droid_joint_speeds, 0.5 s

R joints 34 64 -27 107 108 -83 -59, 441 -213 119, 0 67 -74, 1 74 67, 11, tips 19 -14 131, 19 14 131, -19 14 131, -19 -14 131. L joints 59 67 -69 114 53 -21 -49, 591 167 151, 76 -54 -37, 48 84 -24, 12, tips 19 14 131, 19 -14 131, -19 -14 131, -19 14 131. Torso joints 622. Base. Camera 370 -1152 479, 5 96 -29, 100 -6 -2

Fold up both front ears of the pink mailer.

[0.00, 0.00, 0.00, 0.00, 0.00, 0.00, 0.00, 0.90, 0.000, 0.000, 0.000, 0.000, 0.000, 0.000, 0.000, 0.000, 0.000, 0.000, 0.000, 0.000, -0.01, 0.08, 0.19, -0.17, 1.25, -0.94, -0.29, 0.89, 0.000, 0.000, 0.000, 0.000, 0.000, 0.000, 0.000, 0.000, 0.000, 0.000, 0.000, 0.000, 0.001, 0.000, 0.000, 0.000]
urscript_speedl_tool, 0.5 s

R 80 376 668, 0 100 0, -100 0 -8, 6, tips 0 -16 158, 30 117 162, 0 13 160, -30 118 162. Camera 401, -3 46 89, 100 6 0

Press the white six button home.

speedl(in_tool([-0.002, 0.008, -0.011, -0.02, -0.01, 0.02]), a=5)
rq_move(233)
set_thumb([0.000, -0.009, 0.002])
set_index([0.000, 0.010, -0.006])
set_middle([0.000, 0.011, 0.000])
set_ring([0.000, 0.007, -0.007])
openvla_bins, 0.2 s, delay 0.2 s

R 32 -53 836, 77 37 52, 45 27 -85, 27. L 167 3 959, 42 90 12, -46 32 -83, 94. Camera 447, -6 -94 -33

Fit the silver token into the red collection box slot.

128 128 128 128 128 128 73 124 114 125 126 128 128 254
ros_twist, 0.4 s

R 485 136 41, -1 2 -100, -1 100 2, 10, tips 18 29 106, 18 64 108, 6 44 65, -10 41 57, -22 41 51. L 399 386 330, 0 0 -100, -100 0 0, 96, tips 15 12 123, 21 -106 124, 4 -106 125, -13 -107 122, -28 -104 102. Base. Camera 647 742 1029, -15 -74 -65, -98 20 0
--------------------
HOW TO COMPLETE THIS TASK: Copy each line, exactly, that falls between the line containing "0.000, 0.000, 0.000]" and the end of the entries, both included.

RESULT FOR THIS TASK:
[0.00, 0.00, 0.00, 0.00, 0.00, 0.00, 0.00, 0.90, 0.000, 0.000, 0.000, 0.000, 0.000, 0.000, 0.000, 0.000, 0.000, 0.000, 0.000, 0.000, -0.01, 0.08, 0.19, -0.17, 1.25, -0.94, -0.29, 0.89, 0.000, 0.000, 0.000, 0.000, 0.000, 0.000, 0.000, 0.000, 0.000, 0.000, 0.000, 0.000, 0.001, 0.000, 0.000, 0.000]
urscript_speedl_tool, 0.5 s

R 80 376 668, 0 100 0, -100 0 -8, 6, tips 0 -16 158, 30 117 162, 0 13 160, -30 118 162. Camera 401, -3 46 89, 100 6 0

Press the white six button home.

speedl(in_tool([-0.002, 0.008, -0.011, -0.02, -0.01, 0.02]), a=5)
rq_move(233)
set_thumb([0.000, -0.009, 0.002])
set_index([0.000, 0.010, -0.006])
set_middle([0.000, 0.011, 0.000])
set_ring([0.000, 0.007, -0.007])
openvla_bins, 0.2 s, delay 0.2 s

R 32 -53 836, 77 37 52, 45 27 -85, 27. L 167 3 959, 42 90 12, -46 32 -83, 94. Camera 447, -6 -94 -33

Fit the silver token into the red collection box slot.

128 128 128 128 128 128 73 124 114 125 126 128 128 254
ros_twist, 0.4 s

R 485 136 41, -1 2 -100, -1 100 2, 10, tips 18 29 106, 18 64 108, 6 44 65, -10 41 57, -22 41 51. L 399 386 330, 0 0 -100, -100 0 0, 96, tips 15 12 123, 21 -106 124, 4 -106 125, -13 -107 122, -28 -104 102. Base. Camera 647 742 1029, -15 -74 -65, -98 20 0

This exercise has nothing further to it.